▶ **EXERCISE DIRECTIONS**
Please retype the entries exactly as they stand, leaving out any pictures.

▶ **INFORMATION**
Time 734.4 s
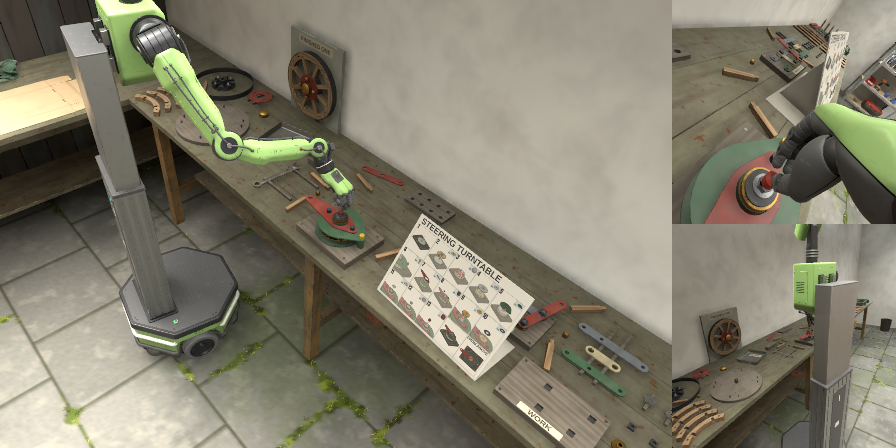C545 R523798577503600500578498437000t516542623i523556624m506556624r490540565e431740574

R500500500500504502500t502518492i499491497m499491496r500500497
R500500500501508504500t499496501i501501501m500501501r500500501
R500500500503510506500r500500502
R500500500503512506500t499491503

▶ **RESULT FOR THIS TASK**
Time 734.4 s
C545 R523798577503600500578498437000t516542623i523556624m506556624r490540565e431740574

R500500500500504502500t502518492i499491497m499491496r500500497
R500500500501508504500t499496501i501501501m500501501r500500501
R500500500503510506500r500500502
R500500500503512506500t499491503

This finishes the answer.